Noah noted that Jeremie Harris (Ptonomy Wallace), Amber Midthunder (Kerry Loudermilk), and Bill Irwin (Cary Loudermilk) are going to be part of a different group than our main characters. Harris said that Ptonomy remembers a lot — even remembers everything that happened in his life — and can bring people through their memories to help them grow and heal. Amber described Kerry is a doer, a fighter, and will lead the charge. Bill said Cary as a geeky scientist and brilliant geneticist. Look out for Kerry and Cary to have an interesting relationship — as noted by the similar spelling and and pronunciation.
Will we get any guest stars?
With a property as big as Marvel, one person at the panel asked about the potential for guest stars on the show — but things don’t look good in that department. “Probably not, but you never know,” Shuler Donner said. “Wouldn’t that be great?” Jeph Loeb added. Either these two have excellent poker faces or there won’t be any crossovers happening in the foreseeable future.
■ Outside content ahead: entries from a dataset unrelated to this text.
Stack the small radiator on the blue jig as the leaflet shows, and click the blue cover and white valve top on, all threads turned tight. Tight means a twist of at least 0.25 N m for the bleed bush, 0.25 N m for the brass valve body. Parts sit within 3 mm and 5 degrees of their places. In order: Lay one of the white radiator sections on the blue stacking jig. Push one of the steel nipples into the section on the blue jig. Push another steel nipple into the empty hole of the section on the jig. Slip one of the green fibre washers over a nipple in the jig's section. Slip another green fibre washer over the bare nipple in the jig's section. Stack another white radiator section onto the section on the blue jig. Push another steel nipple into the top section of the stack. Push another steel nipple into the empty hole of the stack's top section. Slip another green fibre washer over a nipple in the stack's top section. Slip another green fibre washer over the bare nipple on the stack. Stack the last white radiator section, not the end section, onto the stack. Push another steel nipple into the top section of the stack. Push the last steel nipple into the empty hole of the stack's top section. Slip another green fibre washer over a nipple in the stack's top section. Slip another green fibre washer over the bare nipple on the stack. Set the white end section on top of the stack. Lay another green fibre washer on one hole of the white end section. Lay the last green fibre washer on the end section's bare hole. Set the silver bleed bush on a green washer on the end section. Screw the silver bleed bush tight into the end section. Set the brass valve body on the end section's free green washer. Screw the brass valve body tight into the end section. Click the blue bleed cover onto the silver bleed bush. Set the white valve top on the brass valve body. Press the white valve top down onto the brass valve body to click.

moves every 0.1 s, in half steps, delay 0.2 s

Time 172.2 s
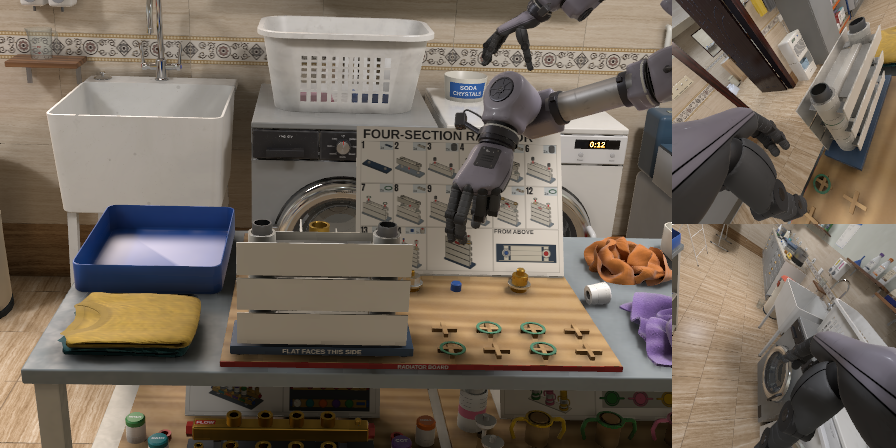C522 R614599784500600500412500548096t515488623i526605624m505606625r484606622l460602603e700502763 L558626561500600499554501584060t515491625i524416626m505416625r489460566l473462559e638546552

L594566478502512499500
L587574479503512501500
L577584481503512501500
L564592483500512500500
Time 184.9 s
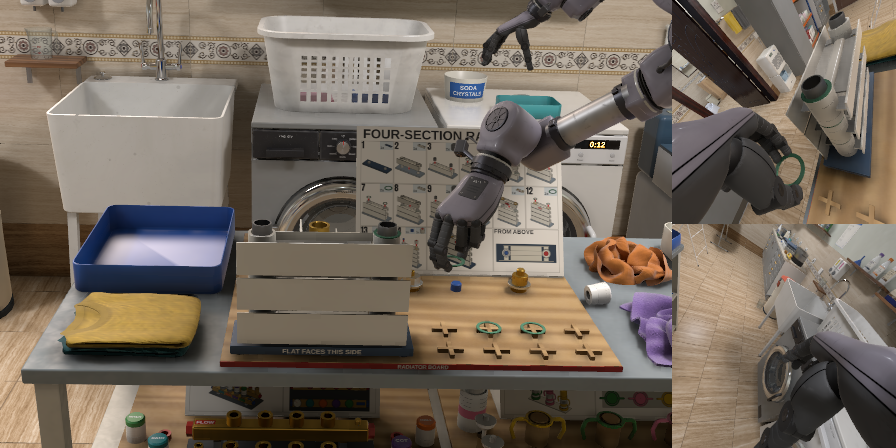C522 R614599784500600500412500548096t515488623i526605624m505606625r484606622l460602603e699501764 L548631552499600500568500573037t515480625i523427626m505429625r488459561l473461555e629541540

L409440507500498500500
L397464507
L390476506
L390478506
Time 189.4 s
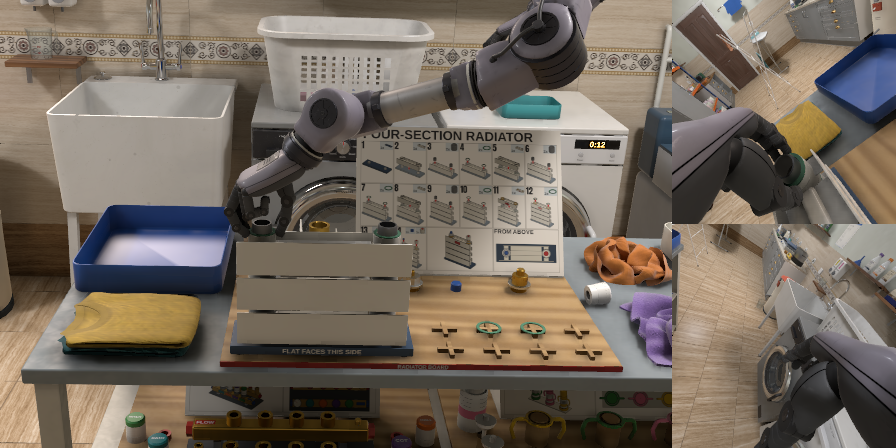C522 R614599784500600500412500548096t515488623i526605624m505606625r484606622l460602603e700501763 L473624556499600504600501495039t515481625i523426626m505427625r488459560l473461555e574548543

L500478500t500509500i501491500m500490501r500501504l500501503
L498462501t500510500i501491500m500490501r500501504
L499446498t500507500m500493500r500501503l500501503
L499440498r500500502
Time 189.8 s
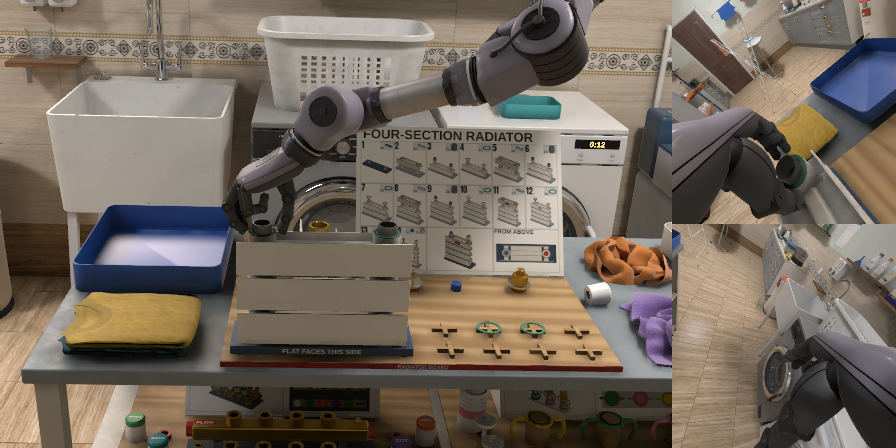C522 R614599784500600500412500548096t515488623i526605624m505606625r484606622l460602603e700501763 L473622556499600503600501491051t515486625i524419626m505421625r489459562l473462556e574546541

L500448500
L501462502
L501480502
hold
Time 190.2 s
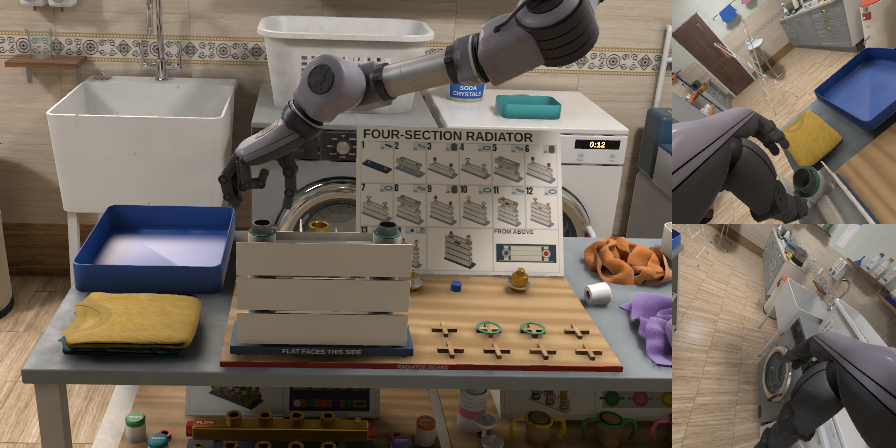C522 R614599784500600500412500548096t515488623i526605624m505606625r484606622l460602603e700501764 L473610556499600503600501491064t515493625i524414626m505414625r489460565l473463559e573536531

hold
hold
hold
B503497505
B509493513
“Bridges are being made” between Fox and Marvel Studios.
Loeb, being the head of Marvel TV, told the audience that him being at the NYCC panel should show that “bridges are being made” between Fox, who owns X-Men and Marvel Studios but that he wasn’t making any promises that they’d ever be officially connected. "It boils down to this. Marvel heroes at their core are people who are damaged and are trying to figure out who they are in life. It doesn't matter whether or not they're X-Men, Tony Stark, Matt Murdock, or Peter Parker. That's where it starts,” he said. “We're much more interested in the person inside the mask than the mask. If you start at a place as strong as David's character is and you have a storyteller like Noah, then it's Marvel. In that way, it is all connected." Hawley, on the other hand, said that they have to “earn the right to be part of this universe.”